I have a dataframe that looks like this:
| ID | Time | Q1 | Q2 | Q3 | Q4 |
|---|---|---|---|---|---|
| 1 | 2 min | Agree | NA | Neutral | NA |
| 2 | 5 min | NA | Disagree | Agree | NA |
| 3 | 3 min | Agree | NA | Neutral | NA |
| 4 | 5 min | Disagree | Disagree | NA | NA |
| 5 | 6 min | NA | Agree | Agree | Agree |
| 6 | 1 min | NA | NA | NA | NA |
I want to retain only the rows for which responses to the questions are not equivalent across Question columns (Q1:Q4). In this example, I would retain rows for IDs 1-3 and remove rows 4-6, as they are all identical strings. I do want to keep the information from the first two columns, but I don't want to use it in the decision logic regarding whether or not to keep the row. All rows have NAs, but the NAs are in various places - so I want to remove rows for which all columns that have any value in them are the same, or rows for which all values across columns are missing.
I found another answer that did something similar and tried this:
keep <- apply(df[3:6], 1, function(x) length(unique(x[!is.na(x)])) != 1)
df[keep, ]
but that seemed to only remove rows that were all NAs.

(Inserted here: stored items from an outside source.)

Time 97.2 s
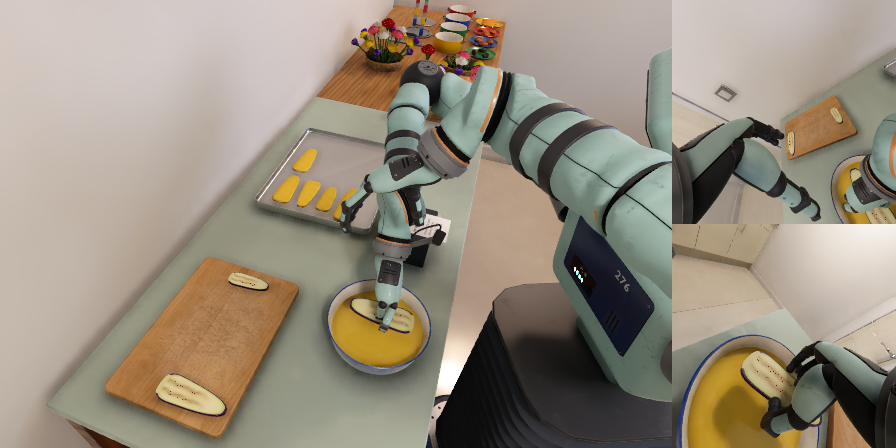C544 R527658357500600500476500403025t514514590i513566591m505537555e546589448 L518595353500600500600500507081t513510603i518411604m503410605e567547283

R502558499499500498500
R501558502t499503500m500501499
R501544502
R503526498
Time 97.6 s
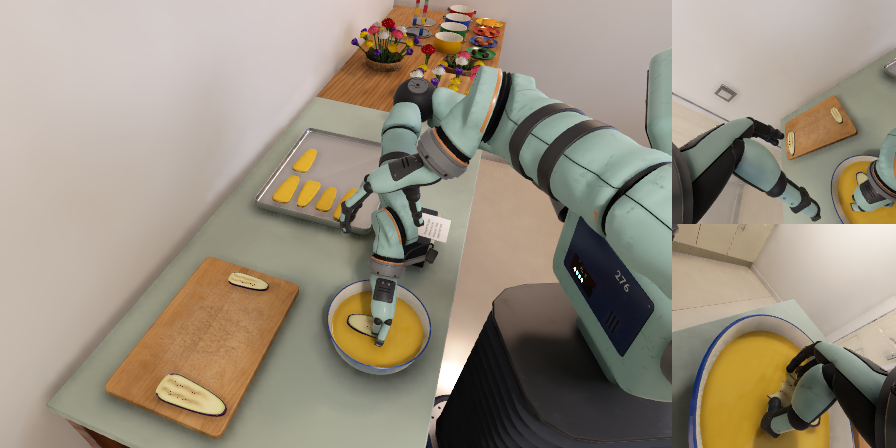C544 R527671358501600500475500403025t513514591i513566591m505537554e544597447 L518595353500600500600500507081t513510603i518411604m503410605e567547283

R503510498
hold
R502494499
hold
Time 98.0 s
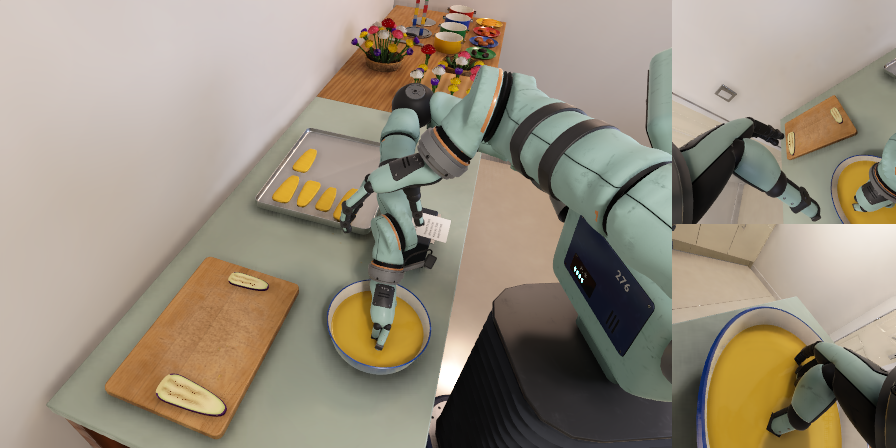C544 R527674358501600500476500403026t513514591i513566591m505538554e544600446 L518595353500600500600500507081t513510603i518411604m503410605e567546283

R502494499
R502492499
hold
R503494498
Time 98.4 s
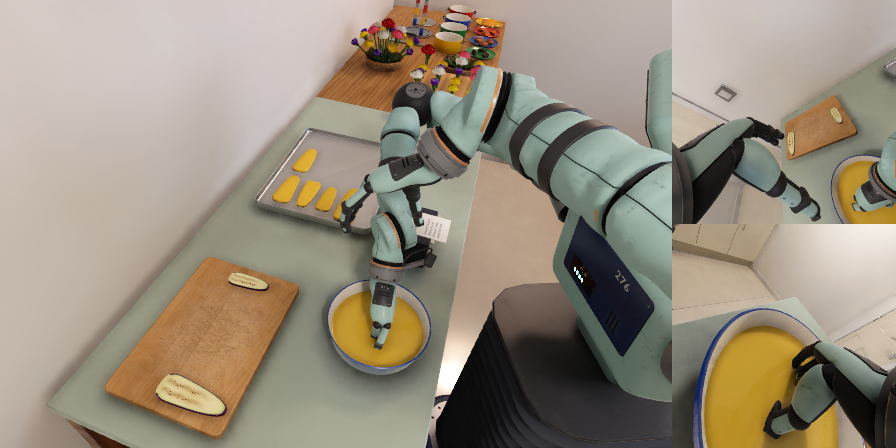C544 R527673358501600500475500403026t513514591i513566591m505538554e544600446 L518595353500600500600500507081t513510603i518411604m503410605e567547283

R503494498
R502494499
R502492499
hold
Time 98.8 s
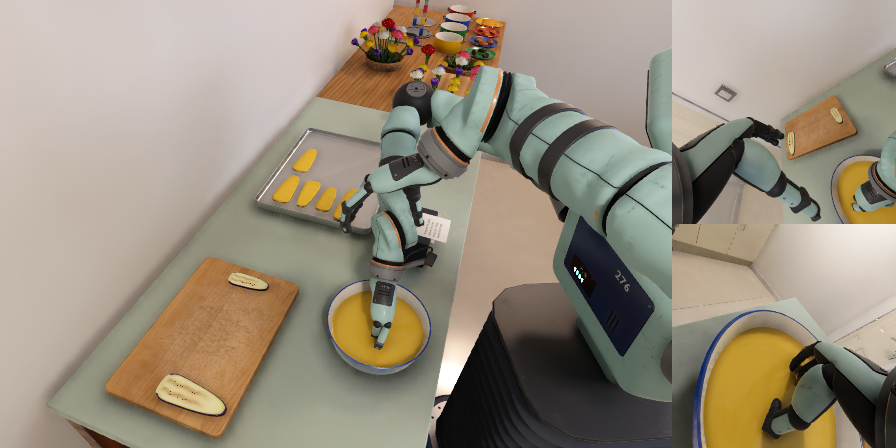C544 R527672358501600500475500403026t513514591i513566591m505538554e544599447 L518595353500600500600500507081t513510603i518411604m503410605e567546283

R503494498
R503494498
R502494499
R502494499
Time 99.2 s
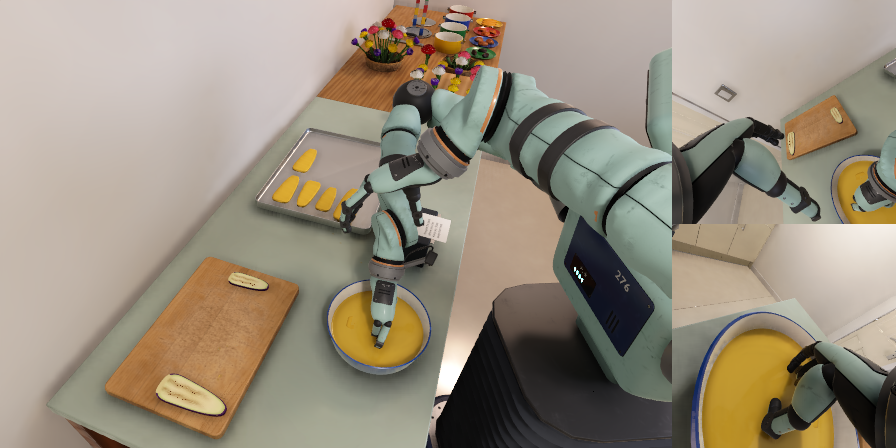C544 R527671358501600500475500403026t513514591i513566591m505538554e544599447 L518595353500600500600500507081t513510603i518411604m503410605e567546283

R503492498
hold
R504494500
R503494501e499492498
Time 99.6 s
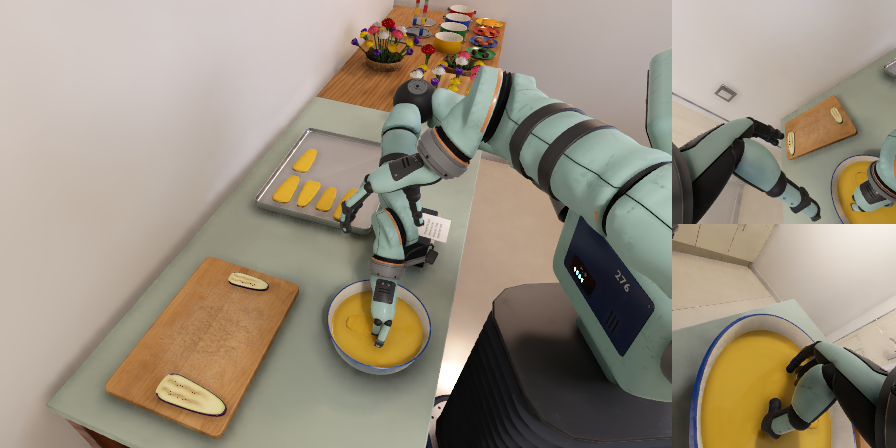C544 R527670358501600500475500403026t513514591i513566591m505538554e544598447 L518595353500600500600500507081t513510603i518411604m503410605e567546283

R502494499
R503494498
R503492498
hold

CodePudding user response:
To keep all those with discordant responses (assumed ignoring NAs), you can try this slight change in your attempted code:
keeps <- apply(df[3:6], 1, function(x) !length(unique(x[!is.na(x)])) %in% 0:1)
df[keeps, ]
# ID Time Q1 Q2 Q3 Q4
# 1 1 2min Agree <NA> Neutral <NA>
# 2 2 5min <NA> Disagree Agree <NA>
# 3 3 3min Agree <NA> Neutral <NA>
If you want all those with identical responses (assumed ignoring NAs):
keeps <- apply(df[3:6], 1, function(x) length(unique(x[!is.na(x)])) == 1)
df[keeps, ]
# ID Time Q1 Q2 Q3 Q4
# 4 4 5min Disagree Disagree <NA> <NA>
# 5 5 6min <NA> Agree Agree Agree
Data
df <- read.table(text = "ID Time Q1 Q2 Q3 Q4
1 2min Agree NA Neutral NA
2 5min NA Disagree Agree NA
3 3min Agree NA Neutral NA
4 5min Disagree Disagree NA NA
5 6min NA Agree Agree Agree
6 1min NA NA NA NA", header = TRUE)
CodePudding user response:
Here's a dplyr-based solution: group using rowwise(), then filter to rows with > 1 distinct value across columns.
library(dplyr)
df %>%
rowwise() %>%
filter(n_distinct(c_across(Q1:Q4), na.rm = TRUE) > 1) %>%
ungroup()
# A tibble: 3 × 6
ID Time Q1 Q2 Q3 Q4
<int> <chr> <chr> <chr> <chr> <chr>
1 1 2min Agree NA Neutral NA
2 2 5min NA Disagree Agree NA
3 3 3min Agree NA Neutral NA
CodePudding user response:
data <- data.frame(ID = 1:6, Time = c("2 min", "5 min", "3 min",
"5 min", "6 min", "1 min"), Q1 = c("Agree", NA, "Agree", "Disagree",
NA, NA), Q2 = c(NA, "Disagree", NA, "Disagree", "Agree", NA),
Q3 = c("Neutral", "Agree", "Neutral", NA, "Agree", NA), Q4 = c(NA,
NA, NA, NA, "Agree", NA))
rows <- apply(data[3:6], 1, \(x) all(x[!is.na(x)][1] == x[!is.na(x)][-1]) )
data[!rows,]
#> ID Time Q1 Q2 Q3 Q4
#> 1 1 2 min Agree <NA> Neutral <NA>
#> 2 2 5 min <NA> Disagree Agree <NA>
#> 3 3 3 min Agree <NA> Neutral <NA>